I wasn't a fan of Lilly Taft, her grandniece, after our run-in the previous year when the girl's grandmother had died at a theater performance. Eustacia had been left in charge of all the family money and wouldn't grant Lilly her inheritance until she behaved in a more polished and presentable manner. “Yep, I'll see what I can do.” With a great aunt like Eustacia, how would Lilly learn?
“Bundle up, kiddoes. Jack the Ripper is gonna be nipping at your toes tonight in this deep freeze.” Eustacia stumbled through the front parlor and waited for her Uber driver, Cheney Stoddard, a mid-twenties recent transplant to the area, to escort her down the stairs. He'd been working part-time as a chauffeur and on a few construction sites to earn money and stay out of trouble. A gust of wind knocked Eustacia's hat off, and as she dived to grab it, the old bat—Nana D's nickname for the woman, not mine—nearly fell off the platform into a frozen rhododendron bush. Cheney caught the hat and the grand dame, hastily steered her to his car, and smiled back at us knowingly.
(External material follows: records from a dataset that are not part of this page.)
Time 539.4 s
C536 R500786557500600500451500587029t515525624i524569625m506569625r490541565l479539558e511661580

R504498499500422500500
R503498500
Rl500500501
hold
Eleanor turned to me with a befuddled and harried glare. “Does she mean Jack Frost?”
“Your guess is as good as mine.” We burst into laughter, uncertain what neuroses manifested in the eccentric woman's head.
I greeted Manny, the Pick-Me-Up Diner's manager, as he approached. “Buenos dias, amigo.” My Spanish had improved tremendously in the last year, courtesy of this super patient man.
“I'm glad to see someone is chipper around here. Could things get any worse today?” Manny, an immigrant from El Salvador, was a highly educated and respectable member of the town, but he'd suffered through a rough year after being duped by a mob family who'd sought revenge against my wife. Once he'd extricated himself from that debacle, Manny and Eleanor acknowledged their feelings for one another and began dating six months ago.
“Please don't tell me you're frightened of this storm too.” I slapped my forehead, realizing another tiny piece of tomato stuck to the curls of my untamable blond hair. “Hogwash!”
Eleanor fished it out, then grabbed the tablet from Manny's hands. “No, he's downloading the latest reviews for the diner. We gained three negative ones this week, and people are gossiping about it now. I hate when the trolls leave the bridge in search of fodder!”